A Preference for Intravenous Therapy
The preference for intravenous therapy may be a legacy of the discovery of antibiotics. Penicillin acquired enduring fame by providing a dramatic cure following intravenous administration to acutely unwell patients [33]. Antibiotics that were well absorbed when administered orally became available in the years that followed but made less of an impression without similar stories of “miracle cures.”
Salvarsan was the first antibiotic “magic bullet” to be routinely used and became the preferred treatment for syphilis. It required repeated parenteral injections, leading one US doctor to famously remark that “even the poor can scarcely be expected to submit with good grace to repeated barbarities offered in the name of medicine” [34]. This remark betrays some of the economic prejudice of the era but may also overlook medical history: dramatic and intrusive treatments are often preferred by patients and doctors, an effect that may contribute to a placebo effect [35]. It is therefore possible that “repeated barbarities” in fact influence some patients and their doctors to prefer intravenous therapy over the less impressive tablets on offer.

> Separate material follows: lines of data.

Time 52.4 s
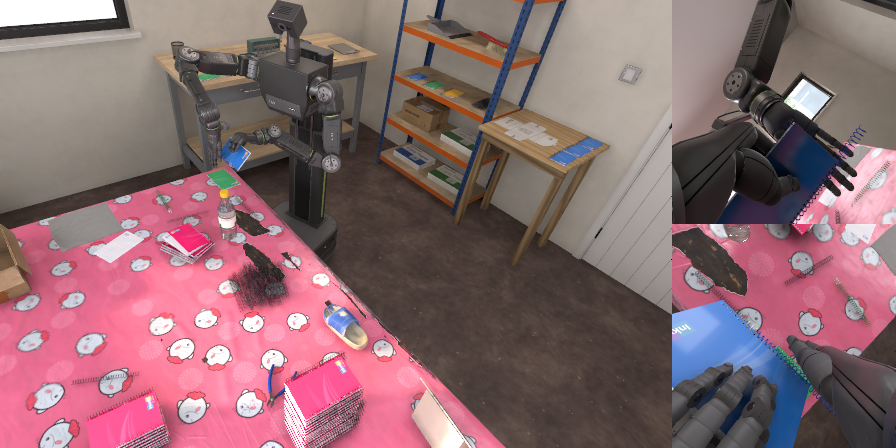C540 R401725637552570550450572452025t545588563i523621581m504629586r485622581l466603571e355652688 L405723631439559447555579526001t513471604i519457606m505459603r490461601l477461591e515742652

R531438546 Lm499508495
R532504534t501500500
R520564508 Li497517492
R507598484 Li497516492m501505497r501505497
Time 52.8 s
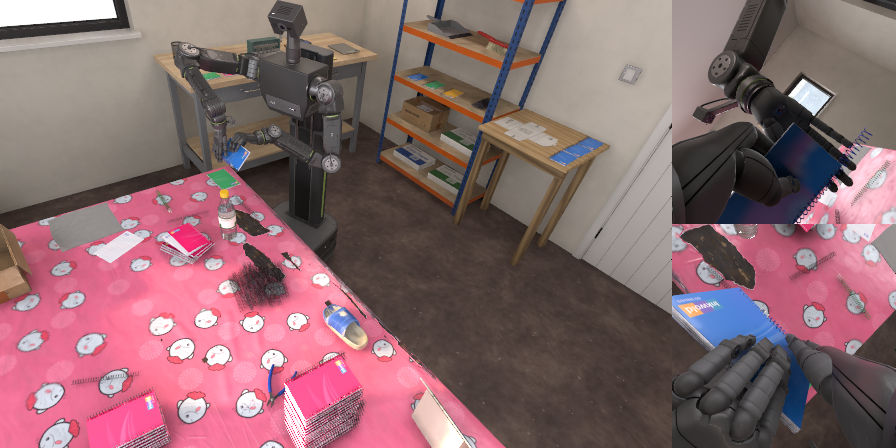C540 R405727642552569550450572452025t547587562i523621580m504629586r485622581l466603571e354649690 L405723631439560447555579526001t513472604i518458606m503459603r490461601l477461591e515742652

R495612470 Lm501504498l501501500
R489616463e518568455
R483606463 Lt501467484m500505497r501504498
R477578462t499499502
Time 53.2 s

When randomized controlled trials are designed to demonstrate “equivalence,” this implies that our default position should be to regard intravenous therapy as “safe and proven” and that we require substantial evidence to reassure us before changing practice. In fact, for many indications the theoretical reasons for preferring intravenous therapy are not strong, and the risks of intravenous therapy are well established. It would be more logical for many indications to regard oral antibiotics as the default position and require trial designs to test the superiority of intravenous therapy.
Initial doses of intravenous therapy in acutely life-threatening conditions may be needed to provide immediate effective antimicrobial plasma concentrations. In cases in which intravenous access is required for supportive care (such as fluids), there seems little harm in giving intravenous antibiotics. There is little merit in trials to compare oral therapy with intravenous therapy for the first dose when admission to hospital for supportive care is required in any case, but when hospital admission or parenteral therapy in the community might be avoided with oral therapy, there can be substantial savings to be made and risks avoided for the patient and the health system [17]. In cases in which initial doses must be intravenous, an early switch to oral antibiotics is usually justified. It is not logical to make a switch to oral antibiotics dependent on “response to therapy”; this is a contingency that erroneously implies that intravenous therapy is somehow “stronger.”
In order to consolidate the evidence base, large RCTs should now test higher-risk indications for intravenous antibiotics such as bacteraemia, meningitis, and bone infections. The risk of oral antibiotics in these trials can be mitigated by giving the first few doses intravenously. The complexity of selecting antibiotic agents and a broad range of conditions to consider makes large, pragmatic trials of strategy an attractive design.
However, even for conditions covered by the current evidence base, substantial resistance to the use of oral antibiotics is encountered. Resistance to change comes from clinician reinforcement behaviour and other cognitive biases, fear of litigation, and reimbursement strategies adopted by insurance companies in which hospitalisation can be most readily justified by intravenous antibiotic use when oral therapy would have been sufficient [22,23,36]. The preference for intravenous antibiotics needs challenging and only large-scale trial data can overcome strongly held personal anecdotes and third-party institutional policy assumptions in which hospitalisation equals intravenous therapy. Medicine is indeed repeatedly barbarous when unnecessary iatrogenic harm is done.